»Du würdest Bruder Fergal Böses antun, wenn du könntest?«
Der Mann schnipste seine Finger in ihre Richtung.
»So viel halte ich von Bruder Fergal und seinesgleichen!«
Fidelma schien ungerührt. Sie deutete mit dem Kopf auf den Kochtopf, der über dem rauchenden Feuer stand.
»Du kochst Kräuter. Du weißt sicher alles über die Kräuter, die hier wachsen.«
Erca grinste verächtlich.
»Ich bin auf die althergebrachte Art erzogen worden. Als euer wahnsinniger Patrick unsere Priester vom Hill of Slane vertrieb und unsere Leute zwang, sich seinem Christus zuzuwenden, konnte er unser Wissen nicht zerstören.«
»Ich sehe dort drüben einen Haufen hellbrauner Wurzeln. Von welchem Kraut stammen die?«
Erca schaute sie eine Weile verwundert an.
»Das ist lus mór na coille.«
»Ah, Tollkirsche«, sagte Fidelma. »Und diese Blätter mit den hellen Spitzen gleich daneben?«
»Das sind die Blätter des muing, des Blutschierlings.«
»Und die wachsen beide hier am Berg?«
Erca bestätigte ihr das mit einer ungeduldigen Bewegung.
»Dann sei der Friede mit dir, Bruder Erca«, beendete Schwester Fidelma das Gespräch unvermittelt. Sie machte auf dem Absatz kehrt und eilte den Berg hinunter. Erca blieb verdutzt zurück. Der erstaunte Brehon trottete hinter ihr her.

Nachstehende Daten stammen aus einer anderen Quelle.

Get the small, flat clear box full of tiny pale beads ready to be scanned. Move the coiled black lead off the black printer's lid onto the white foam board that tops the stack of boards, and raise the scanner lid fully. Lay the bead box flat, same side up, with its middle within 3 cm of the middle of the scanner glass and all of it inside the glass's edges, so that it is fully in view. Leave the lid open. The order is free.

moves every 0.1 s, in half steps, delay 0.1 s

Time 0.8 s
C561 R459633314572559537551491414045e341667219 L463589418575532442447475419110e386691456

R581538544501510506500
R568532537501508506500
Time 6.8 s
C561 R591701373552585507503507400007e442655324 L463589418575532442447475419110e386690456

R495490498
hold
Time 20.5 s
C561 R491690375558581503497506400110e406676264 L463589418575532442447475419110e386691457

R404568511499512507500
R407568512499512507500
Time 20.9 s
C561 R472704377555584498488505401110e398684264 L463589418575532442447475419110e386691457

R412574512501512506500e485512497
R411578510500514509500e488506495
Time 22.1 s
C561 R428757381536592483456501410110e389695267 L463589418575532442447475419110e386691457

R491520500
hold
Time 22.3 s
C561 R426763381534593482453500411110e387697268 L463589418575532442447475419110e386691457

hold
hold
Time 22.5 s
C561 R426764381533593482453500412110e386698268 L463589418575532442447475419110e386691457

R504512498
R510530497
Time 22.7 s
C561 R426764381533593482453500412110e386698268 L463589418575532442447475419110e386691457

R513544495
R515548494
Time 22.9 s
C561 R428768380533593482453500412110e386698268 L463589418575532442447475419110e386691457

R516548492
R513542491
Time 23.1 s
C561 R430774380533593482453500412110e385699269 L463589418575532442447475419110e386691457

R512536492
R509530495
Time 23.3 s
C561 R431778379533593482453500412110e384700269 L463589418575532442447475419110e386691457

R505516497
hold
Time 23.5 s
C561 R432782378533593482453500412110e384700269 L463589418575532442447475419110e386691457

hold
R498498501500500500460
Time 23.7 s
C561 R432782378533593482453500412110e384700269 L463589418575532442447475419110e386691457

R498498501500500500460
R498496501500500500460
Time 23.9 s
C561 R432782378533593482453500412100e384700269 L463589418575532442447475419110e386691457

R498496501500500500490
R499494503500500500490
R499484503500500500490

»Kein Friede mit dir, verdammte Christin!«, erschallte Ercas Ruf hinter ihnen, sobald sich der Einsiedler von seiner Verwunderung erholt hatte. »Kein Friede, ehe nicht alle Anhänger dieses fremden Gottes aus Éireann vertrieben sind!«
Fidelma schwieg, während sie den Hang hinunter zurück zu Fergals Hütte gingen. Dort schlüpfte sie rasch in die Klause und kam wenig später mit dem Holzschälchen zurück.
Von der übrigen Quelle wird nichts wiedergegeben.